しまった、と思った時には既に手遅れで、不意を打たれた斗貴子は倒れてしまった。
「ひっ」
剥き出しの太ももに生暖かい男の吐息が当たり、小さな悲鳴が漏れる。今まで感じたことのない生理的嫌悪感を前に行き交う白刃よりも恐怖し、そして震えあがった。

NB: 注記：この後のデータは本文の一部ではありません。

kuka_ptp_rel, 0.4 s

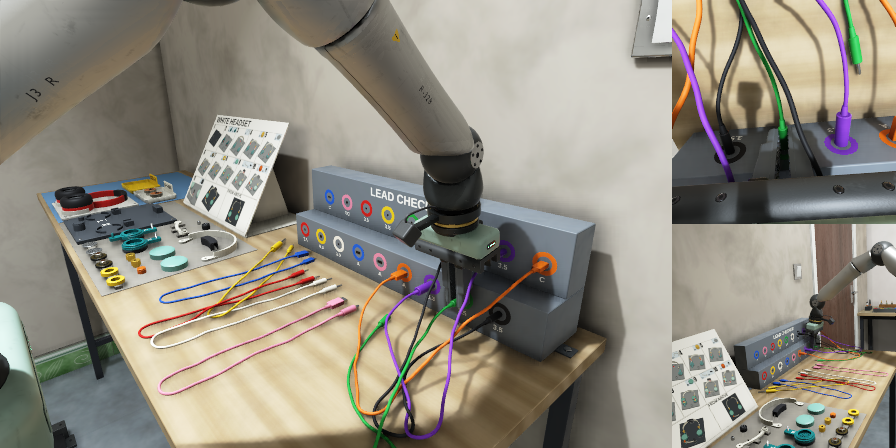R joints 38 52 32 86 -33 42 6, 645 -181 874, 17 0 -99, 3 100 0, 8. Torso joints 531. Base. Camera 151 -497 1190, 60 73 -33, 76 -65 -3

地に落ちた飴玉に群がる蟻ように、動けない斗貴子に浅葱色の男たちが近寄ってくる。
「確認するぞ」
リーダー格の男が斗貴子の前髪を掴み、上に持ち上げる。
カタカタと歯の根が合わない斗貴子と写真を何度も見比べた男が首を縦に振るのを見て、リーダー格の男は斗貴子の頬を平手で打つ。
「手古摺らせやがって」
斗貴子を無造作に投げ捨て、リーダー格の男は煙草に火をつける。
「これで、折れるな」
紫煙を吐き出しながら斗貴子を足蹴にする様を見て、周囲の男たちからは嘲笑が漏れる。
斗貴子の反応を一通り楽しんだ男たちは再び斗貴子を起き上がらせる。
「隊長、そろそろ誅しますか」
「あー、どうする。どうして欲しい?」
隊長と呼ばれた男は、ニヤニヤと厭らしい笑みを張り付けたまま斗貴子に顔を近づける。
その背後に立つ男の手には剥き出しの白刃とハチマキのような薄い布――それが目隠し用だと囁かれ、斗貴子の震えは一層激しくなる。
基本的に漂流世界で人間は死なない。
例外はあるが、文明社会ではその例外に遭遇することは滅多にない。殴打され全身が腫れ上がっても、全ての血を失っても、現実世界に戻れば元の健康体に立ち戻る。
「バッサリ、いっとくか?」
しかし、だからと言って、死の恐怖は消え去るものではない。
双眸から流れる大粒の涙を拭いもせず、斗貴子は言葉を紡ごうとする。
言葉は喉に引っ掛かり、上手く出てこない。
男たちは掠れる声を聞き取れなかったが、どういった趣旨かを想像して嘲り笑う。
「灰皿」
隊長は斗貴子の目の前に短くなった煙草を差し出す。
「灰皿、持ってきてねえんだ。火事になったら困るだろ。だから、灰皿になってくれよ」
そう言うと、斗貴子の右目に短くなった煙草を近づけていく。
クスクスと含み笑いが鮮明に届き、孤独は一層に強くなる。
「いや……、誰か……」
煙草の熱を鼻先で感じた瞬間――カッと、何かが目の前を通り抜けた。
「は?」
それが何か。
「おいおいおいおい!」
今の斗貴子には知る由もなかった。
ただ、自身に迫っていた煙草はアスファルトの上に転がっていた。
「俺の、俺の腕が!」
それを握っていた男の手首ごと。
隊長の手首から鮮血が噴出し斗貴子の顔を真紅に染め上げる。
瞬時に広がる鉄錆の臭いと生暖かい液体を浴びた斗貴子は、強張った全身から力が抜けていくのを感じつつ、精神の奥深くへと意識を沈めていった。
「……雑誌?」
アスファルトに突き刺さった二つ折りの紙。
観光案内に使われる綺麗な夕日の写真。
それが薄れゆく意識の中、最後に斗貴子が見た光景であった。